As for the act, the crucial clause is this:
Amends the Commodity Exchange Act (CEA) to exempt, from the rules of prudential regulators for swap dealers and major swap participants with respect to initial and variation margin requirements for swaps not cleared by a registered derivatives clearing organization, those swaps in which one of the counterparties....
Republicans because they don't care about people, as your very own link suggests. ALL they want is more misery and more tax cuts.
LOL ok, if you believe that, I can say nothing more to you. You're too blind.
As for the act, the crucial clause is this:
That clause doesn't apply to banks, financial entities, or brokers. It has nothing to do with the FDIC. I don't understand what you don't like about it.
I'm still waiting for examples of enacted constructive policies from Republicans that actually produced the intended results. Can you name a few?
Recently there hasn't been much, because Obama can veto nearly anything. I am a little worried what might happen if they get a Republican president. However, here are some things:
* They attempted to eliminate the ACA tax on medical devices, as one example.
* Reducing spending with the sequester was one where they actually achieved their goal (although Obama achieved some of his goals, too, but there's nothing wrong with that).
* They voted to defund Planned Parenthood, but failed because of Democrat opposition.
You may not agree with the goals of these initiatives, but that's ok, as long as you realize that most of politics is not about "right" or "wrong," it's about "what we want" vs "what they want." Politics is about balancing what different people want.
"First they came for the slanderers and i said nothing."
Eliminating ACA tax on medical devices MIGHT be a good idea, if they can provide a balanced tax increase or a cut on something else. Had they done so?

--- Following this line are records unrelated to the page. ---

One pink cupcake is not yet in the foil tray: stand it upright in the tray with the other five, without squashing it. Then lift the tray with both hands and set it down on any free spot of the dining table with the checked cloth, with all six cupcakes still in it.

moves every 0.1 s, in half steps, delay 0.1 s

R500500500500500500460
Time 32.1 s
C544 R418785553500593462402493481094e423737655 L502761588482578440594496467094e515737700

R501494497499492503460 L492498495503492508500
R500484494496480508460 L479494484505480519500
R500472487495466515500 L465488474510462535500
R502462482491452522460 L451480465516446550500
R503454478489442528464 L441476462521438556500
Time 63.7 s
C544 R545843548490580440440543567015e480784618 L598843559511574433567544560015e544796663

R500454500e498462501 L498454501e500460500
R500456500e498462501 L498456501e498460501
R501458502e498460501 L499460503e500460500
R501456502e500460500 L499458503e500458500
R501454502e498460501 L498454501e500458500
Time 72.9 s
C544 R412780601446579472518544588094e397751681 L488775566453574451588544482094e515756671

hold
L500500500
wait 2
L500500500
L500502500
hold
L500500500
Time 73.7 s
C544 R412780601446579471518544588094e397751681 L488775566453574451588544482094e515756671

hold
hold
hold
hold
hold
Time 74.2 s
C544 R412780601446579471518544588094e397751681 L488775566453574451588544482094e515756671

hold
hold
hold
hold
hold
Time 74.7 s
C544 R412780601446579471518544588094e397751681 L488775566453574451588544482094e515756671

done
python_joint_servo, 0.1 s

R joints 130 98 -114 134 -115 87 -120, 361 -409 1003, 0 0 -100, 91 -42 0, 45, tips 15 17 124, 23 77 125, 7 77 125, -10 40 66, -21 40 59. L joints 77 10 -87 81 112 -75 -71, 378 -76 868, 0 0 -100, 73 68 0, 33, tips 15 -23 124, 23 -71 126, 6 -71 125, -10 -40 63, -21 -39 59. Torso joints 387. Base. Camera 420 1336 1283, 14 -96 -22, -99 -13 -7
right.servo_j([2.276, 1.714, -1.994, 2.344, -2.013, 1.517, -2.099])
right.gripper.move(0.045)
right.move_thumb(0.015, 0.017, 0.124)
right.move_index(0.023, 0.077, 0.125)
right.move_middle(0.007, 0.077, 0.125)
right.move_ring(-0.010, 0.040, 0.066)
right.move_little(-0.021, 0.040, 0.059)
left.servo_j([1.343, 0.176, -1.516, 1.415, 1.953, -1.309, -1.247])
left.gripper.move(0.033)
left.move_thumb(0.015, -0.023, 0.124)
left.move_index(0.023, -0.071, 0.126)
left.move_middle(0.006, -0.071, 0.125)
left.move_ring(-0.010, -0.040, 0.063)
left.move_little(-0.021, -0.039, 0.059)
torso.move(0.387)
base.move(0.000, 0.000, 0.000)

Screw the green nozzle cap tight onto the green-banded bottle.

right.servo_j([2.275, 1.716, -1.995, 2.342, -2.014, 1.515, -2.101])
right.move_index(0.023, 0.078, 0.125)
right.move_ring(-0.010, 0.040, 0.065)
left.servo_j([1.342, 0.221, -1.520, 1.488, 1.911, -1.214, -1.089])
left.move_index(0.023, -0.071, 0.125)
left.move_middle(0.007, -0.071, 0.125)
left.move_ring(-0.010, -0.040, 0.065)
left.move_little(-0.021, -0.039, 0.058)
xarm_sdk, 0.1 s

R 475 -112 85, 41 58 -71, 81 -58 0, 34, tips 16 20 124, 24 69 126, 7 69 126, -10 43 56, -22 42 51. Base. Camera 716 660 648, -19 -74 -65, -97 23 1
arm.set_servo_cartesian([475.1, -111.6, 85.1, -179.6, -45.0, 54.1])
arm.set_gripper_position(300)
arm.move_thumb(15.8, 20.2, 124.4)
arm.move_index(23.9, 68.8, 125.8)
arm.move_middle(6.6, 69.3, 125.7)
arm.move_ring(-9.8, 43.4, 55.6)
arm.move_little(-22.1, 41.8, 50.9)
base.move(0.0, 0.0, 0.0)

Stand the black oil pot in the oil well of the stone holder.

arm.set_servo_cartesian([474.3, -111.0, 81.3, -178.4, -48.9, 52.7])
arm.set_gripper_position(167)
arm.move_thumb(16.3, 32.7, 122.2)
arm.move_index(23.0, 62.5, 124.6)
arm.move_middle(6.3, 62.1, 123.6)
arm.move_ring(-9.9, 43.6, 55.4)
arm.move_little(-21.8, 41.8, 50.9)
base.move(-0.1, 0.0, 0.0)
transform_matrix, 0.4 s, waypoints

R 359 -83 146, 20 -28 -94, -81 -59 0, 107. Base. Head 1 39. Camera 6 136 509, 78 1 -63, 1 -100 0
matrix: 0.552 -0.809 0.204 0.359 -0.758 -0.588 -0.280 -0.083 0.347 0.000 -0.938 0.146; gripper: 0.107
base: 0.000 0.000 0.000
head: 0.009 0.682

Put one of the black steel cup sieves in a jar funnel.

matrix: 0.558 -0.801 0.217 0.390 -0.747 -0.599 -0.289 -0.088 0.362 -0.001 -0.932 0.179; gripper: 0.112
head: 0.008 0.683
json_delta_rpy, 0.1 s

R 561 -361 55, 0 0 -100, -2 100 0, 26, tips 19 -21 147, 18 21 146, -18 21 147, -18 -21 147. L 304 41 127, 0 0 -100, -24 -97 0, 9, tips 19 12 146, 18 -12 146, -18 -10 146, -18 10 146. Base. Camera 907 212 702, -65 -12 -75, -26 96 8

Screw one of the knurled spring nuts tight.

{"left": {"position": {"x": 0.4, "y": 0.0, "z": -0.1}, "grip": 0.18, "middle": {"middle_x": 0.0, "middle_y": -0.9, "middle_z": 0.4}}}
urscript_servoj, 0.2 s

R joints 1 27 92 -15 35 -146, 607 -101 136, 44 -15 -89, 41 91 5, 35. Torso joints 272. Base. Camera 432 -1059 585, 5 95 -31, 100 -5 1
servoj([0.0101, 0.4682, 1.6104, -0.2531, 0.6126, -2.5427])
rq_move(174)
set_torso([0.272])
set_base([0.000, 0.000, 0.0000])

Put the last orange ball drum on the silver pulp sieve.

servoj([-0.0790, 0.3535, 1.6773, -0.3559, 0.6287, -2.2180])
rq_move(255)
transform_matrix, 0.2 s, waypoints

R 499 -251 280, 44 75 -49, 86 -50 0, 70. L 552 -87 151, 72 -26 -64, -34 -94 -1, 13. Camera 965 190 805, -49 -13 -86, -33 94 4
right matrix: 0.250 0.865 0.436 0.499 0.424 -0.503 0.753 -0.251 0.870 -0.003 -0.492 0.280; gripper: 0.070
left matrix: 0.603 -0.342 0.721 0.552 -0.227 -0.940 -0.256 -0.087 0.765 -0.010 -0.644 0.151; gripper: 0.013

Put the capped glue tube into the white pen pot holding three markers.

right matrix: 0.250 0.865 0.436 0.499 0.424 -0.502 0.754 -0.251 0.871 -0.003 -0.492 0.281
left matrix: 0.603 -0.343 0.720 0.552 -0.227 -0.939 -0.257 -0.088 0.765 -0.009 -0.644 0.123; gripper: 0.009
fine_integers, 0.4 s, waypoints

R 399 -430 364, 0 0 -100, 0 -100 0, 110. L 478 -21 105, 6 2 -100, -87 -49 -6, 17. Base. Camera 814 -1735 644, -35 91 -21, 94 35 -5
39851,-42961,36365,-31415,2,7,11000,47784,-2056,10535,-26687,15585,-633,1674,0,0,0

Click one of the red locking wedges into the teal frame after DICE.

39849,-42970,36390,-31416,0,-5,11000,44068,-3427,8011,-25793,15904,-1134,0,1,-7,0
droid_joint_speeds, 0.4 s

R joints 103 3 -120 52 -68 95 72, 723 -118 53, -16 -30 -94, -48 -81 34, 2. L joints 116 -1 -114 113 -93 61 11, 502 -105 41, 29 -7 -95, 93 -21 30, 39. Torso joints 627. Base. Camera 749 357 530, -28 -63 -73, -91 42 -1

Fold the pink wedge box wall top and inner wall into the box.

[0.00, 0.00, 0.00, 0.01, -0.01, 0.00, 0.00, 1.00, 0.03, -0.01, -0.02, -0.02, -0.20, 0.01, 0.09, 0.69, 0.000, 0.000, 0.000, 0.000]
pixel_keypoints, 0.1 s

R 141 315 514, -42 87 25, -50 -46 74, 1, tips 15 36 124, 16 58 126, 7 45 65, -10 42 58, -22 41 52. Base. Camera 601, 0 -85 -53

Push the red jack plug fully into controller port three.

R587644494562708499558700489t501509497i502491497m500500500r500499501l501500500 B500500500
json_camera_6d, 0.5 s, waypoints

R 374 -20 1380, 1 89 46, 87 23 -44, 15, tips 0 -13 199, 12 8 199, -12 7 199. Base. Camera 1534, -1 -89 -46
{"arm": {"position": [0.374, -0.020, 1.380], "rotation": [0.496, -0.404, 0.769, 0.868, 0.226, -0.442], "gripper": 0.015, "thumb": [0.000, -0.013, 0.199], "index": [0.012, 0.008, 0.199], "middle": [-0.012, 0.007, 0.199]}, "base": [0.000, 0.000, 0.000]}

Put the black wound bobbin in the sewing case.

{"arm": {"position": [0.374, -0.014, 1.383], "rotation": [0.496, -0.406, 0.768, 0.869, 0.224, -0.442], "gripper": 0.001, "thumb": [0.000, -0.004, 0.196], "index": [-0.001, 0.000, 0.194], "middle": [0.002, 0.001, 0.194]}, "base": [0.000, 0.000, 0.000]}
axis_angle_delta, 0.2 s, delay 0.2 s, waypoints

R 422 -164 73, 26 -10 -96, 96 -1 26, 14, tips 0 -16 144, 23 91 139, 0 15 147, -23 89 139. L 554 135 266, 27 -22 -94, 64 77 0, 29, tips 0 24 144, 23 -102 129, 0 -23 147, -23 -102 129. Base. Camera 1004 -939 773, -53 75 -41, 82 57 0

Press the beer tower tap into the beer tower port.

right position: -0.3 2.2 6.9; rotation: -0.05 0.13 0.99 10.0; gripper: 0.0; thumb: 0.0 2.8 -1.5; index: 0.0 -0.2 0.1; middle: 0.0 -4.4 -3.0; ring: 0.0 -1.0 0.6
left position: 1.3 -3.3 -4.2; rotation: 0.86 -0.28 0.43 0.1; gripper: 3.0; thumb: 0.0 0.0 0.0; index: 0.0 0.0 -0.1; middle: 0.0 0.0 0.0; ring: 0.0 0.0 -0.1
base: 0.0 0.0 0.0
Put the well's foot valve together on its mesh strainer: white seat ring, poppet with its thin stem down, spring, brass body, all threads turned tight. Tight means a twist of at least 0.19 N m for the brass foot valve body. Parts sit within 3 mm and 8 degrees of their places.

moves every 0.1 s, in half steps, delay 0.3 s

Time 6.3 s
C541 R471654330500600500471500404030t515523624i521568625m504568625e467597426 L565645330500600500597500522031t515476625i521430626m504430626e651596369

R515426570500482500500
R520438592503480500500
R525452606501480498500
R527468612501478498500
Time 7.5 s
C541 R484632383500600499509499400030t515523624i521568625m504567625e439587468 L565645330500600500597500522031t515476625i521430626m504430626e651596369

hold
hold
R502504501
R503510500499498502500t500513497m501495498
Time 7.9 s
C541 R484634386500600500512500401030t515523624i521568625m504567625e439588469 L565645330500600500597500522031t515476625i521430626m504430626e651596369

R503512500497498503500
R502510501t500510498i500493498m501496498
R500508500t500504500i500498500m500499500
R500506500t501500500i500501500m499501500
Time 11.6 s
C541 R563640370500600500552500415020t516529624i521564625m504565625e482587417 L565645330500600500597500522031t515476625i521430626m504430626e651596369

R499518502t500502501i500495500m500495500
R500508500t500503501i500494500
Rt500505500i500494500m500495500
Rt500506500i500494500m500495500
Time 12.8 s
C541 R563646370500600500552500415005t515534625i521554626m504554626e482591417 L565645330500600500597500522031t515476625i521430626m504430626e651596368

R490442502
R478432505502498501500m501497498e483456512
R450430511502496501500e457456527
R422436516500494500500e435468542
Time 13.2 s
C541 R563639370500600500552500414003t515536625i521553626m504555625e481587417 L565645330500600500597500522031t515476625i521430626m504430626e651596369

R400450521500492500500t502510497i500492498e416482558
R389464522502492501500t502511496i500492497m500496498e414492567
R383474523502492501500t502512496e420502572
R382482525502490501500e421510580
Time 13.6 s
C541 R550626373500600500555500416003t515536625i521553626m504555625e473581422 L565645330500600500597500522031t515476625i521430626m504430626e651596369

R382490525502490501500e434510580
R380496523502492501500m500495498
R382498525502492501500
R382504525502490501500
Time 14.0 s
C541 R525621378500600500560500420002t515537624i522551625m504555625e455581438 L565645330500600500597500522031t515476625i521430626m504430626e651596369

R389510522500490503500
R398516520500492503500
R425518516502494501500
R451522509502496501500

Sequester was the worst possible way to get cuts. And it was also in its very nature NOT constructive - it was meant to be a cudgel to force parties to make an agreement.
Defunding Planned Parenthood is also not constructive. And is extremely prejudiced and stupid (but what can you expect from Republicans?...).
So what other constructive laws have they proposed? I'm asking for constructive proposals, that do not simply say "let's grow economy by 5000% by 2020 by eliminating ACA!" but actually provide a deficit-neutral way to do it.
No, there is nothing Republicans do that you will like, because you are partisan. By definition, you dislike everything they do. They could create world peace, and you would still manage to find a way to dislike it.
"First they came for the slanderers and i said nothing."
Exactly which party do you think I'm standing for? I don't like a lot of stuff Democrats do and I like some of stuff many third parties are for. Hell, I even agree with Libertarians on some points.
Besides, "it's partisanship!" is about as stupid an argument as anything. EVERYTHING is patisanship, because there's likely to be a political party out there that stands for it.
I'm evaluating actual Republican performance and position. Both of them are beyond contempt. There is no single Republican in the Congress that I respect, all of them can be transformed into gutter slime and the country will be better for it.
There is no single Republican in the Congress that I respect,
Yes, I know.
"First they came for the slanderers and i said nothing."